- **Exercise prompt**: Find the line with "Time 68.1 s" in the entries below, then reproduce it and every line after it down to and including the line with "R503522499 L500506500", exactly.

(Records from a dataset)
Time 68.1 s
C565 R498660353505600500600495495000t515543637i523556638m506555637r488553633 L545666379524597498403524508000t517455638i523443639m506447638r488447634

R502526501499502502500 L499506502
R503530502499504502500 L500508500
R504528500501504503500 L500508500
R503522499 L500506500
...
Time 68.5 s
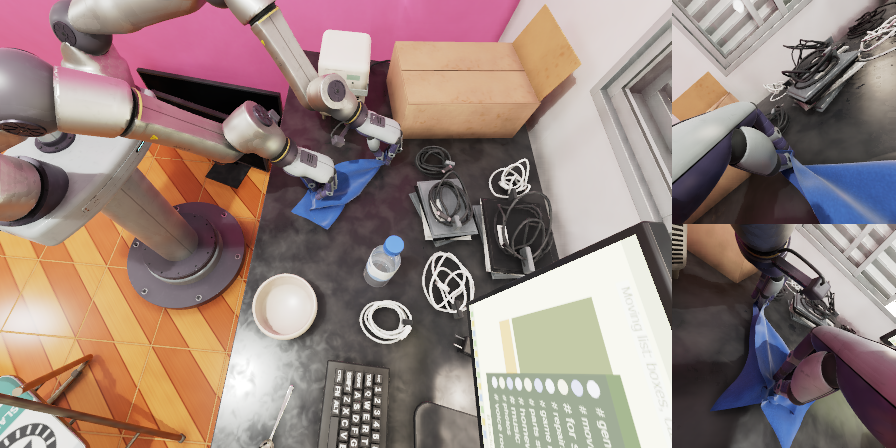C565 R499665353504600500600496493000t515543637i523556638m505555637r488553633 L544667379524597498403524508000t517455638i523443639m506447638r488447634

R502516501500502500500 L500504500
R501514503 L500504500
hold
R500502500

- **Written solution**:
Time 68.1 s
C565 R498660353505600500600495495000t515543637i523556638m506555637r488553633 L545666379524597498403524508000t517455638i523443639m506447638r488447634

R502526501499502502500 L499506502
R503530502499504502500 L500508500
R504528500501504503500 L500508500
R503522499 L500506500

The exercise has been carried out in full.